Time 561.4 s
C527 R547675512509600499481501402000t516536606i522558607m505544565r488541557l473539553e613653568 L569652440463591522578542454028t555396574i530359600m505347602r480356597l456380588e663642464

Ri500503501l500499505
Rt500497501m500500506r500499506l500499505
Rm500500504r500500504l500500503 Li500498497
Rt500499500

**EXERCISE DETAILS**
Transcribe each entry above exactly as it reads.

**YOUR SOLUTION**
Time 561.4 s
C527 R547675512509600499481501402000t516536606i522558607m505544565r488541557l473539553e613653568 L569652440463591522578542454028t555396574i530359600m505347602r480356597l456380588e663642464

Ri500503501l500499505
Rt500497501m500500506r500499506l500499505
Rm500500504r500500504l500500503 Li500498497
Rt500499500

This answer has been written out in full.